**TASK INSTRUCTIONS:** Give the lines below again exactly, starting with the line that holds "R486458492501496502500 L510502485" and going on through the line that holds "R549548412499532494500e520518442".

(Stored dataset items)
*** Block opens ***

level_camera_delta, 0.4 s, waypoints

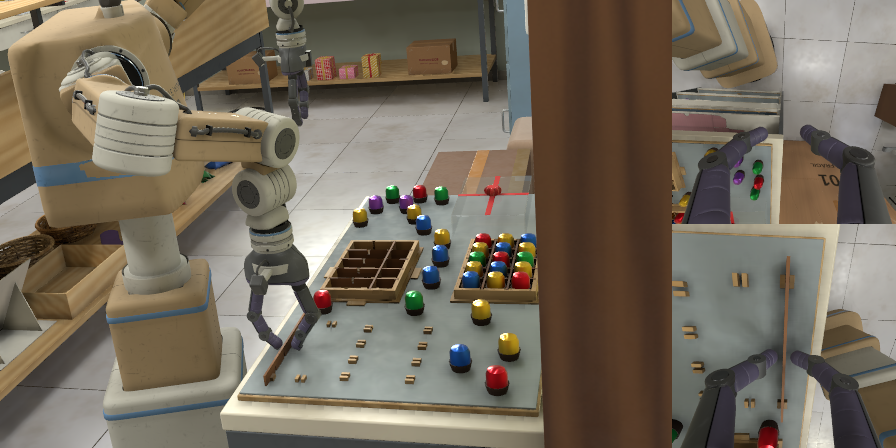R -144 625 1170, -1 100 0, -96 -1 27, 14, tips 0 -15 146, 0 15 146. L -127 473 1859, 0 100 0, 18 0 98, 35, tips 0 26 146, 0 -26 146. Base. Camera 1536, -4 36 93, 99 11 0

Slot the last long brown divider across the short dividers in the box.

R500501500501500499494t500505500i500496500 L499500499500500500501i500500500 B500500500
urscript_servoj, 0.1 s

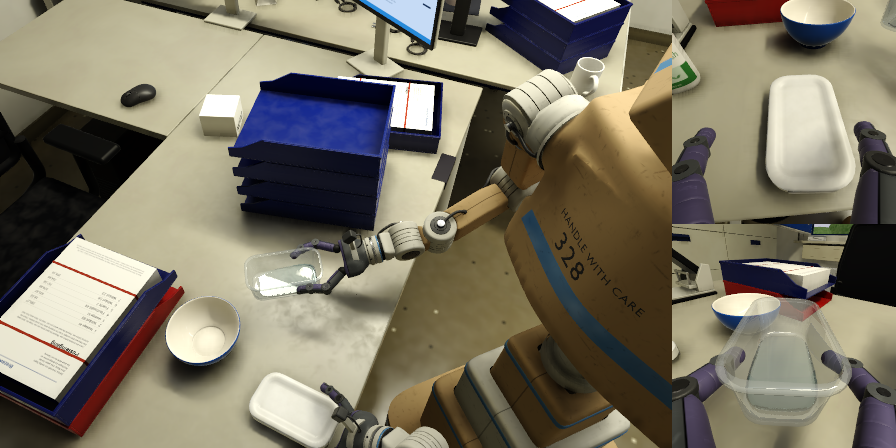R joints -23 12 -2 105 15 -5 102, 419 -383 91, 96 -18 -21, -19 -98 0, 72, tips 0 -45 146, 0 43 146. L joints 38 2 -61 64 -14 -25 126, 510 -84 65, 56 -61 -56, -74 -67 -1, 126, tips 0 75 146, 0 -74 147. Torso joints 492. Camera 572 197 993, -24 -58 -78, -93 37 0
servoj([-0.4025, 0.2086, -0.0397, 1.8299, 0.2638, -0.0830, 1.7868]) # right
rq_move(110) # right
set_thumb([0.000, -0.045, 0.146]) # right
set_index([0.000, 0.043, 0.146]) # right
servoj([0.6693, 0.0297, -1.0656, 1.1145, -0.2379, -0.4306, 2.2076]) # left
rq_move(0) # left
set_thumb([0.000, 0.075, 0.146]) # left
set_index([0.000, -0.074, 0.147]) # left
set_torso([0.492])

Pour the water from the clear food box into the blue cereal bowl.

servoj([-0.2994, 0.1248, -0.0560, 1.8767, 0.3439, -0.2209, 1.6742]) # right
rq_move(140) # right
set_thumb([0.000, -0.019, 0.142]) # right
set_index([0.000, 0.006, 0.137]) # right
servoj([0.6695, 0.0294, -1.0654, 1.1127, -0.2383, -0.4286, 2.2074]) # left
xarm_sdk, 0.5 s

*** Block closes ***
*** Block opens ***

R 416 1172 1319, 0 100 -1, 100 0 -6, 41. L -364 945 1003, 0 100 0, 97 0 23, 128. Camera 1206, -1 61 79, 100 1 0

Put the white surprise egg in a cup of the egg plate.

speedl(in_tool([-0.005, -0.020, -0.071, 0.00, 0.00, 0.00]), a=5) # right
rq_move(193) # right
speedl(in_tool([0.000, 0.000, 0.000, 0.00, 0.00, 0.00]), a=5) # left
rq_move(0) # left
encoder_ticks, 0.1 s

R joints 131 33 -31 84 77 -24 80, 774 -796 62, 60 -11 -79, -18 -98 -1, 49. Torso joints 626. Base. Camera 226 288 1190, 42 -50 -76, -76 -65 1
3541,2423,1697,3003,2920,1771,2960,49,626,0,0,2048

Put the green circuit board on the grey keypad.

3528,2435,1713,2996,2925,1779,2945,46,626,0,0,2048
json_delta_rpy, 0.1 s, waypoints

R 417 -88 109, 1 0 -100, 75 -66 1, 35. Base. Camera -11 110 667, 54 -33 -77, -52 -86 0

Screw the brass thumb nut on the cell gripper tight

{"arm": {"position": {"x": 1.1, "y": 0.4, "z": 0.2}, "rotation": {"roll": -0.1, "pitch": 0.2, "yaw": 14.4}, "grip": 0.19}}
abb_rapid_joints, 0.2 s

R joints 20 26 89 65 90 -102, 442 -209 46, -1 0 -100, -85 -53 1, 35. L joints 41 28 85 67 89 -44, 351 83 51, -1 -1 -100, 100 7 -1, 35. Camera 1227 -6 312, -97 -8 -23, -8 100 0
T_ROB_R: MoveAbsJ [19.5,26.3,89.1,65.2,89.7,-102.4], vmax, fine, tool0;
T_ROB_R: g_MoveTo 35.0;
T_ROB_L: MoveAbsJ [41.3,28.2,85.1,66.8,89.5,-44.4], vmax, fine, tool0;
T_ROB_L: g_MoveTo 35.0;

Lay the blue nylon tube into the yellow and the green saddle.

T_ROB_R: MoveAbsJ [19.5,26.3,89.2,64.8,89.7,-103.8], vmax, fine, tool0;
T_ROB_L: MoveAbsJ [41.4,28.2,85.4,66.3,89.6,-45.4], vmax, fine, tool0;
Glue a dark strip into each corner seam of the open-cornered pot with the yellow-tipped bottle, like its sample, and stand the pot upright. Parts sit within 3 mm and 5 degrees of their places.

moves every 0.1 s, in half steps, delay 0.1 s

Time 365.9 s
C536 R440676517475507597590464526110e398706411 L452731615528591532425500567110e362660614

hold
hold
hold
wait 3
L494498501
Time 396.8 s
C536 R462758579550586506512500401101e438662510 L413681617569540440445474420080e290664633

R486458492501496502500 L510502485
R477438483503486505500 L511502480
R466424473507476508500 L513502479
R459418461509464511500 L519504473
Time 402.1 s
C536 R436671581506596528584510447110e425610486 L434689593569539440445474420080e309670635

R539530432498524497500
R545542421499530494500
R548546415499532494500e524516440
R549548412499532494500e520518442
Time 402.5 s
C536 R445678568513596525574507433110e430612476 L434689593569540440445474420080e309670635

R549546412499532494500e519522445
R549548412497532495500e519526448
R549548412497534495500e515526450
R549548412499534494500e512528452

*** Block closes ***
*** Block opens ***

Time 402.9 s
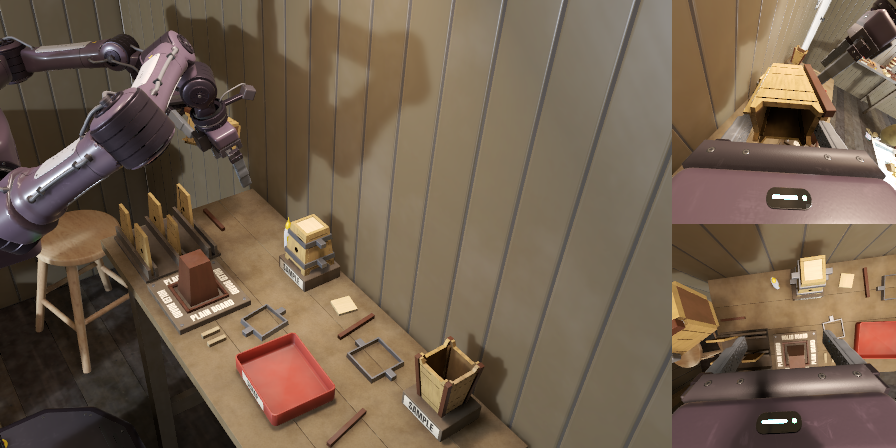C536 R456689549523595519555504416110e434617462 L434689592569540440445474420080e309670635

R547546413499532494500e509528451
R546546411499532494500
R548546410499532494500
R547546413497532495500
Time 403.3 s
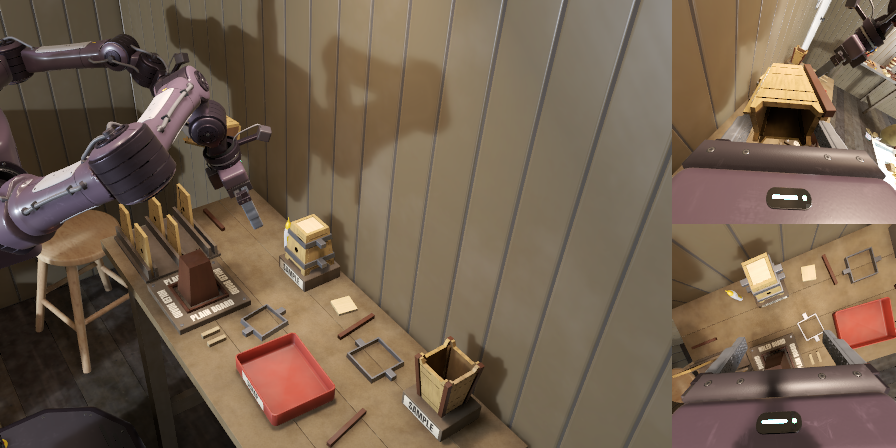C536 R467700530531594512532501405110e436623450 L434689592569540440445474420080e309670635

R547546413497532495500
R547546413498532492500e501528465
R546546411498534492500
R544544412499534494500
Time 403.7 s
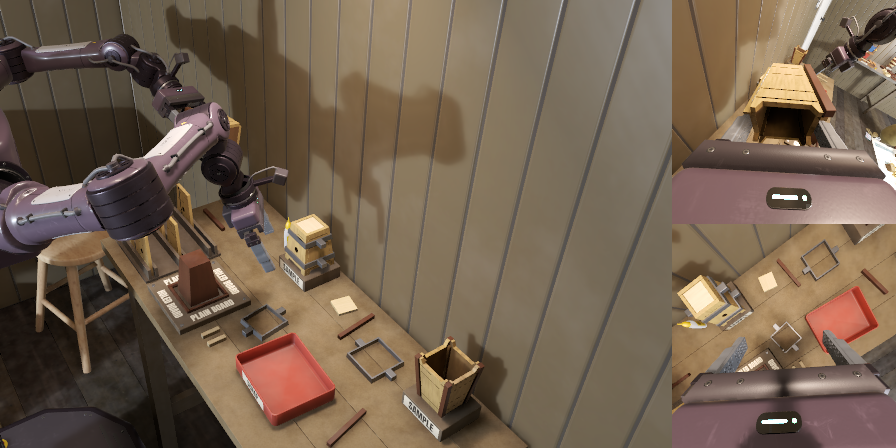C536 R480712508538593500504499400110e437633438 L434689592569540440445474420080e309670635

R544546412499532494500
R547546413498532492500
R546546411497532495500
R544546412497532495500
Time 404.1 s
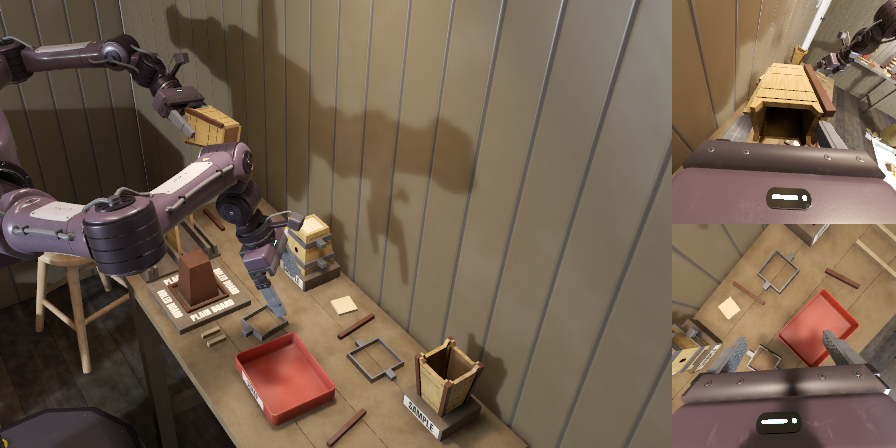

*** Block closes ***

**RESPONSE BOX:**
R486458492501496502500 L510502485
R477438483503486505500 L511502480
R466424473507476508500 L513502479
R459418461509464511500 L519504473
Time 402.1 s
C536 R436671581506596528584510447110e425610486 L434689593569539440445474420080e309670635

R539530432498524497500
R545542421499530494500
R548546415499532494500e524516440
R549548412499532494500e520518442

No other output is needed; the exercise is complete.